Mom also smiled after taking a bite. “It’s a simple meal, but the breast meat is soft and nice. The mushrooms add a lot too; this truly does taste delicious. Was it because of the nice alcohol, I wonder?” 

“Maybe. The sweetness of the honeyed alcohol is really seeping into the meat.” The moment I said that, Dad paled, shot up out of his chair, and ran to the shelf with his liquor bottle. He hung his head looking close to tears upon seeing that the already small jar was now half-empty. 

“...M-My secret stash...” 

Sorry, sorry. But Dad, when I asked for some, Mom gave me a meaningful smile and told me that you had stealthily bought that without telling her, and that it’d be a waste if everyone didn’t get to enjoy it.

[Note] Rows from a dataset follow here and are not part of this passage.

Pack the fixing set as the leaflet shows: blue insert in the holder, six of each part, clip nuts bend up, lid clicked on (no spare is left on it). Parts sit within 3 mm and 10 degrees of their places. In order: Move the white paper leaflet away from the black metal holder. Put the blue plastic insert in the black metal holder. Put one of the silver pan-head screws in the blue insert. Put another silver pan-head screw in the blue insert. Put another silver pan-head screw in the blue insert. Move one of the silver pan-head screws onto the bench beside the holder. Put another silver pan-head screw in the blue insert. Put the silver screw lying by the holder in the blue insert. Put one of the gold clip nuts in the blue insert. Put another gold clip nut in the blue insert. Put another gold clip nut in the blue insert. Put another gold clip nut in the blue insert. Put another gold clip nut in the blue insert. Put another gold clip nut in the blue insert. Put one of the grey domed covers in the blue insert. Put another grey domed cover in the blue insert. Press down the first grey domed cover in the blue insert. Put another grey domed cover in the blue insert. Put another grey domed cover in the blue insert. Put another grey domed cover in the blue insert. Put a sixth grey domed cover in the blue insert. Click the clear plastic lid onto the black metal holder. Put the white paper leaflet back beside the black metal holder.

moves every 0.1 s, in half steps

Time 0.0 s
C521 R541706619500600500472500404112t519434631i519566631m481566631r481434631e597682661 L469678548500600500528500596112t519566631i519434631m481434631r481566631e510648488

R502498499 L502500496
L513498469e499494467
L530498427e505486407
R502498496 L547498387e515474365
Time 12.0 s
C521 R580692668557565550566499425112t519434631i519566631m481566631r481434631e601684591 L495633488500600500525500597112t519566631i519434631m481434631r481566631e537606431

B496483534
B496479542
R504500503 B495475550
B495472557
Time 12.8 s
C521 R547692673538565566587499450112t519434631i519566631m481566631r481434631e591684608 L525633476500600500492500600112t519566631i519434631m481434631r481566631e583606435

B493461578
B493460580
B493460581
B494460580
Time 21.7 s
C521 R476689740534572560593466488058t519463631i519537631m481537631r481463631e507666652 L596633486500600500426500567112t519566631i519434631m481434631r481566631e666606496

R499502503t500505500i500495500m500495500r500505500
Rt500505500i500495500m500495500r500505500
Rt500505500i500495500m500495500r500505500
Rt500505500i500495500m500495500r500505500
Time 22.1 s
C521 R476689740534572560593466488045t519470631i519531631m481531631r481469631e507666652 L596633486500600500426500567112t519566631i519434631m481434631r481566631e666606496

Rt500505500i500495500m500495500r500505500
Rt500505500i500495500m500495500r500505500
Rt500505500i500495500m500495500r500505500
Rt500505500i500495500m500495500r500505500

For once, I actually managed to read between the lines. 

The honeyed alcohol made the food taste great, but it was sweet in a way that Japanese sake wasn’t, so the meal didn’t really taste like Japanese food. It was something entirely different. Aaah, I miss Japanese food. 

Being told all about the food here that supposedly “danced” and was “dangerous” surprised me a lot, but in the end, I could cook with similar recipes as I did back in Japan. On future days, I made potato gratin, quiche out of hardened multigrain bread dough, and so on. My family loved it all, but I personally wasn’t satisfied with any of it. I lacked the seasoning and spices to even make proper western food, so everything ended up tasting more or less the same. 

...At least give me pepper! And I’d be extra happy if you gave me some curry powder! My struggle to improve my diet was far from over.